The problem with plants that are capable of doing this is that the
process is slow and halts completely when growth stops in winter. Using
plants in this way, a process called phytoremediation, often hasn't made
sense given the timetables required by regulatory agencies at remediation
sites.

Scientists led by the University of Washington's Sharon Doty,
reporting in this week's Proceedings of the National Academy of Sciences,
say that genetically engineered poplar plants being grown in a laboratory
were able to take as much as 91 percent of trichloroethylene, the most
common groundwater contaminant at U.S. Superfund sites, out of a liquid
solution. Unaltered plants removed 3 percent. The poplar plants - all
cuttings just several inches tall growing in vials - also were able to break
down, or metabolize, the pollutant into harmless byproducts at rates 100
times that of the control plants.

While federal regulations allow the growing of transgenic trees in
greenhouses and controlled field trials for research purposes, they do not
allow the commercial growing of transgenic trees. A transgenic plant is one
in which its genetic material is manipulated. Sometimes only its own genetic
material is altered and sometimes genetic material is added from other
plants, bacteria or animals.

The work being published this week raises the interesting question of
the potential for using transgenic trees on sites where toxic plumes of
pollutants are on the move in groundwater.

"Small, volatile hydrocarbons, including trichloroethylene, vinyl
chloride, carbon tetrachloride, benzene, and chloroform, are common
environmental pollutants that pose serious health effects. Some of these are
known carcinogens," Doty, an assistant professor of forest resources, said.

Trichloroethylene is a heavily used industrial degreaser that's made
its way into groundwater because of improper disposal. Both unaltered
poplars and the transgenic poplar plants produce the enzymes to break down
trichloroethylene, C2HCl3, into chloride ions - harmless salt that the plant
sheds - and recombines the carbon and hydrogen with oxygen to produce water
and carbon dioxide.

The transgenic poplar plants just do it a lot faster. The enzymes used
to metabolize the contaminants are from a group called cytochrome P450 found
in both plants and animals. Poplars have a lot of P450s and Doty said
scientists hope to eventually sort them to find ways to manipulate the
plant's own genes to ramp up pollution degradation. In the meantime they are
conducting experiments inserting a gene that produces cytochrome P450 in
mammalian livers, in this case the livers of rabbits. Poplar genes producing
cytochrome P450 is expressed in all their cells, but not at the rates
achieved by the transgenics.

"We overcame the rate-limiting step by causing the poplar plants to
overexpress the first enzyme in the degradative pathway," Doty said. "Using
the mammalian gene is just a step toward the day when we understand the
poplar P450 genes well enough to use promoters to enhance production of
their own enzymes that degrade contaminants. With the plant's own genes, the
results should be even better."

Mammalian cytochrome P450 has already been used in transgenic plants
that can detoxify herbicides applied to fields to kill weeds. Japanese
researchers, for example, published findings in 2005 about using a human
gene to make rice plants degrade a suite of herbicides, something they said
could help reduce the load of herbicides in paddy fields and streams.

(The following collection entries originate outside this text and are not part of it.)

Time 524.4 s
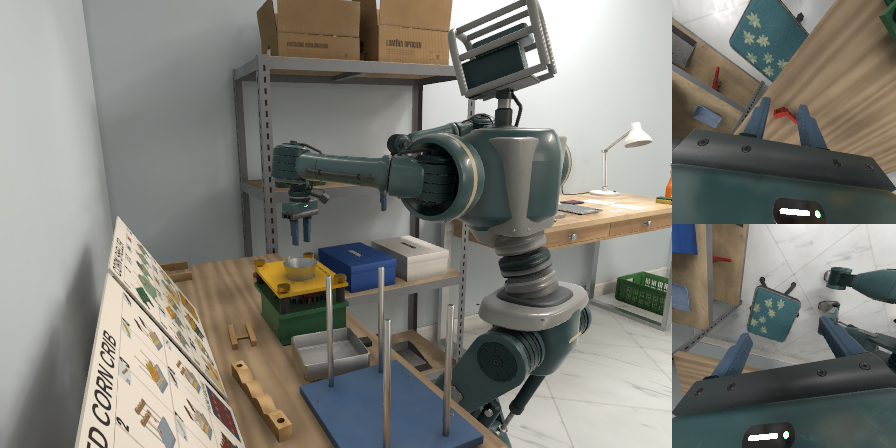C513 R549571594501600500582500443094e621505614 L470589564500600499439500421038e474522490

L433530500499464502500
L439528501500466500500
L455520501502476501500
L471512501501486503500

Along with the trichloroethylene tests, the new results also found
improved rates of uptake from solutions of chloroform, the byproduct of
disinfecting drinking water; carbon tetrachloride, a solvent; and vinyl
chloride, a substance used to make plastics. In air pollution experiments
using 6-inch plants in closed containers, the transgenic plants had
increased absorption of gaseous trichloroethylene and benzene, a pollutant
associated with petroleum.

Work on phytoremediation at the UW has been funded by the National
Institute of Environmental Health Sciences, National Science Foundation,
Environmental Protection Agency and Department of Energy.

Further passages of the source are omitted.